Views are virtual tables created based on existing table(s). Views can have generally fewer columns than the underlying table(s). Views can be based on a single table or on multiple tables. Since you can pick and choose the columns, you can hide columns that you do not want to be seen and display only those you want. Since a view can choose from different tables (that can participate in a join), it is useful in front end design to query all the relevant tables and create a view.

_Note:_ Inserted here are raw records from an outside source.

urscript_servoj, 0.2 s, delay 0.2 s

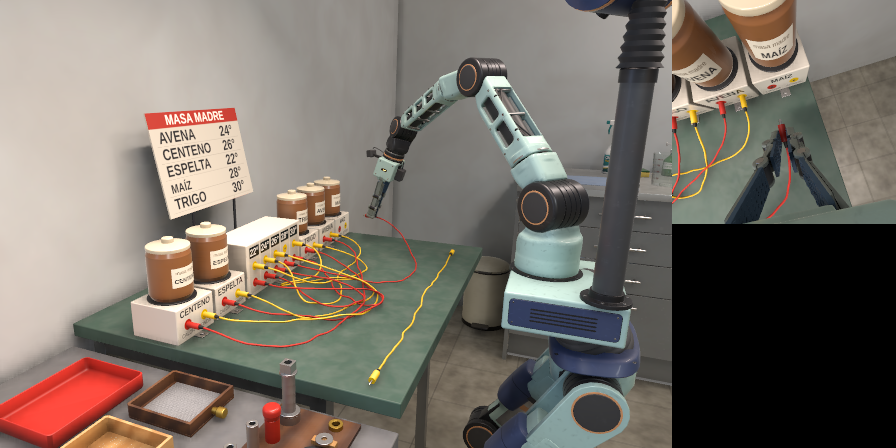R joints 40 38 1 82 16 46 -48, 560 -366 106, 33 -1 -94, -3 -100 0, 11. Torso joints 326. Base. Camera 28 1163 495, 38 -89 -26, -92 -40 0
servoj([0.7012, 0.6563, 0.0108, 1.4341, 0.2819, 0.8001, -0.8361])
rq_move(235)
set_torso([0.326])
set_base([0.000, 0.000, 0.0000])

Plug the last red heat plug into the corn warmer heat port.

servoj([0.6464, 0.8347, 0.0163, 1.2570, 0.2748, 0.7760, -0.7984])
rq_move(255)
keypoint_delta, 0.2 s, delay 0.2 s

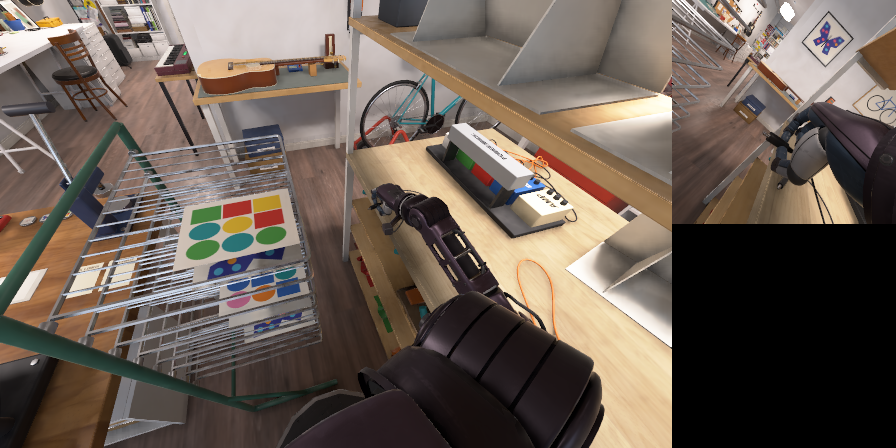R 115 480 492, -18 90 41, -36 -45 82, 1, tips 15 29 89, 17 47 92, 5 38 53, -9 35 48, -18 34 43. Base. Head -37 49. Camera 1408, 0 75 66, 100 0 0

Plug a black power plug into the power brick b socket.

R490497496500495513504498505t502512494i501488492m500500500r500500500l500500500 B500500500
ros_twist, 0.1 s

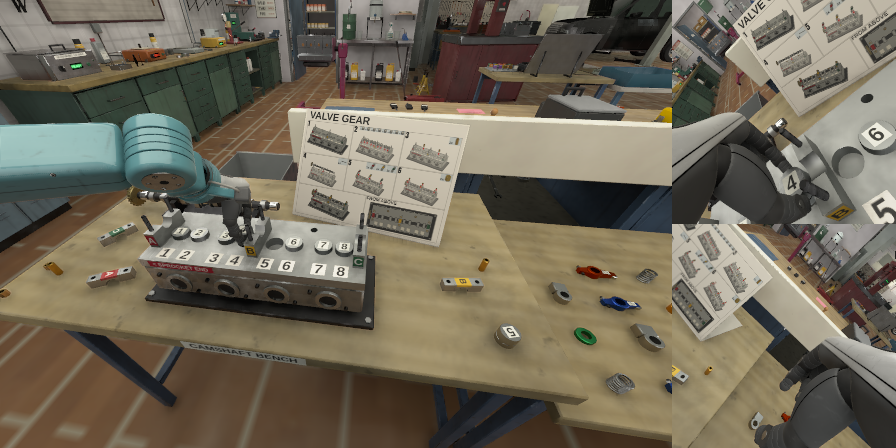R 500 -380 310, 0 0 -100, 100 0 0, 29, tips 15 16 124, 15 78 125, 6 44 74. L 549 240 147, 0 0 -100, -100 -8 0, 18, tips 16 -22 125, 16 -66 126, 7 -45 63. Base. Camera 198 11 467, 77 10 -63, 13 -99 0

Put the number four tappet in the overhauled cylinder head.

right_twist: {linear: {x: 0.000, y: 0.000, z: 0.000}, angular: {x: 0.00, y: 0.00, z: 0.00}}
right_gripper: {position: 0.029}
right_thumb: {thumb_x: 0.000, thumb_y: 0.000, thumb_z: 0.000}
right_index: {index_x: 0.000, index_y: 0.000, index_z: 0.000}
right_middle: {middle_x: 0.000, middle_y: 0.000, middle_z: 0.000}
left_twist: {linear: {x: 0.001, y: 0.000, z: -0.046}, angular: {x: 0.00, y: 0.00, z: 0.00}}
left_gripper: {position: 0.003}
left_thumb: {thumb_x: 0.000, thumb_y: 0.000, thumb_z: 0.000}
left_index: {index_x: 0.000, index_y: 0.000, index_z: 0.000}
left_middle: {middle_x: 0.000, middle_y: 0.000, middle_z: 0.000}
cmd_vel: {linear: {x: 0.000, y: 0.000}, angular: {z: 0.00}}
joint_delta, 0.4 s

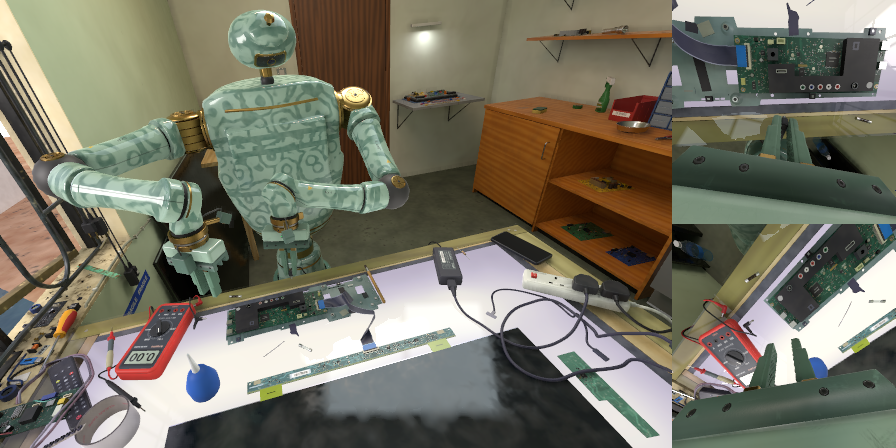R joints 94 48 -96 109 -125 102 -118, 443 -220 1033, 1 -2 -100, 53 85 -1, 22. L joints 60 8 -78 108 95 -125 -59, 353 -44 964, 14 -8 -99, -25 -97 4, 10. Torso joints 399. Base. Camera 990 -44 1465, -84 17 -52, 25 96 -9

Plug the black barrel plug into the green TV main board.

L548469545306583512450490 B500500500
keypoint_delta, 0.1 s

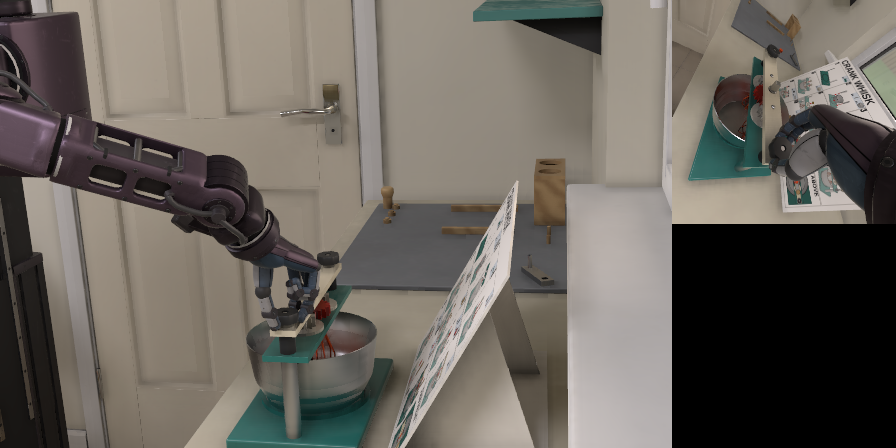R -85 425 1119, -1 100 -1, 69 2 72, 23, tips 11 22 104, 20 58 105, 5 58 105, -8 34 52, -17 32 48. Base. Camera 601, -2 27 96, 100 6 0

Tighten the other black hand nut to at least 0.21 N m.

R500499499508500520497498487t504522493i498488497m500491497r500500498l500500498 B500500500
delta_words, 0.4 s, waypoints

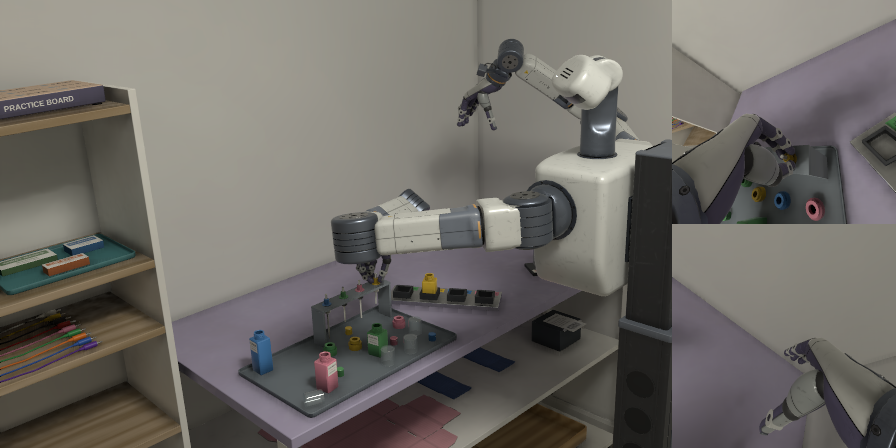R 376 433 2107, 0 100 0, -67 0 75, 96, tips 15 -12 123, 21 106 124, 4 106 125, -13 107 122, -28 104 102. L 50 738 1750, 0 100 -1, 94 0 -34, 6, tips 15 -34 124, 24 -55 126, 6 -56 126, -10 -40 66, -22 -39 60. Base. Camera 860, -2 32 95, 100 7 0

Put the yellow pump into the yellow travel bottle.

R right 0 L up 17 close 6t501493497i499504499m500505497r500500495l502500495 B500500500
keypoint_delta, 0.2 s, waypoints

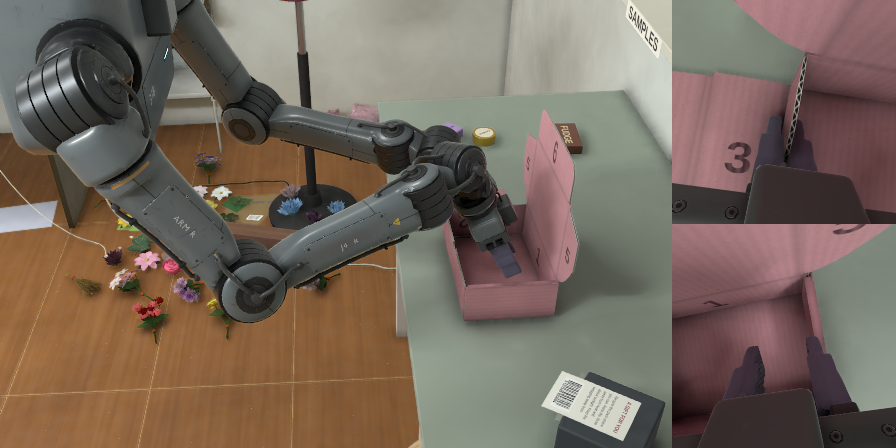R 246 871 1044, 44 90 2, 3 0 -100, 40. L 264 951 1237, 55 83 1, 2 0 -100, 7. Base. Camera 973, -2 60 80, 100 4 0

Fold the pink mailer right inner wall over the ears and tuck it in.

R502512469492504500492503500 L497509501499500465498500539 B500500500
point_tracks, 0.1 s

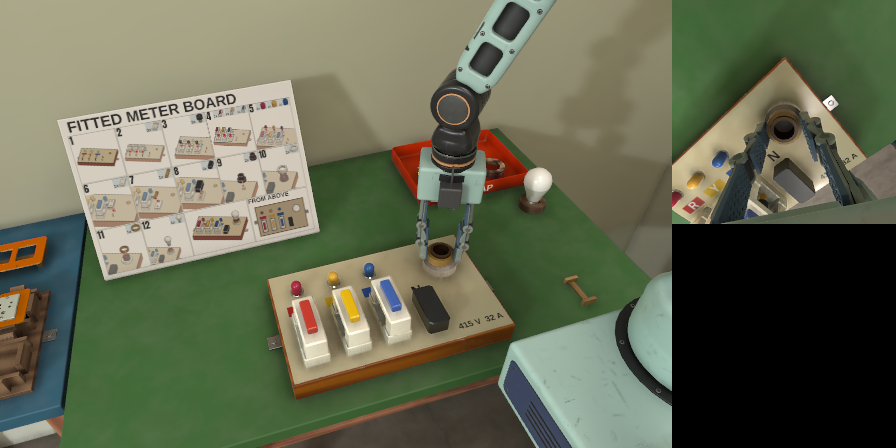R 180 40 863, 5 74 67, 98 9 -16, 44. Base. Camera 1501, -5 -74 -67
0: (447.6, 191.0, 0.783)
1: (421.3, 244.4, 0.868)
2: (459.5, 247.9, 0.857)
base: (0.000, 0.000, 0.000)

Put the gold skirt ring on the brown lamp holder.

For example the following query returns 91 rows of Customer data from Northwind database in SQL Server 2012 Express:
SELECT [CustomerID]
,[CompanyName]
,[ContactName]
,[ContactTitle]
,[Address]
,[City]
,[Region]
,[PostalCode]
,[Country]
,[Phone]
,[Fax]
FROM [NORTHWND].[dbo].[Customers]
Let us say your front end application needs just CompanyName, Address, City, State, Country. Then you create a query as shown:
SELECT
[CompanyName]
,[Address]
,[City]
,[PostalCode]
,[Country]+', '+[PostalCode]
FROM [NORTHWND].[dbo].[Customers]
Now create the view based on this query as shown which you want to create a mail label
Create view MailLable
as
SELECT
[CompanyName]
,[Address]
,[City]
,[PostalCode]
,[Country]+', '+[PostalCode] as 'Country'
FROM [NORTHWND].[dbo].[Customers]
This creates a view object in View node of NORTHWND database called MailLable as shown.
The views in the database are themselves stored in a System View and you can find all existing views using the following query:
SELECT * FROM SYS.VIEWS
There are lot more things related to views we will take them up in another post.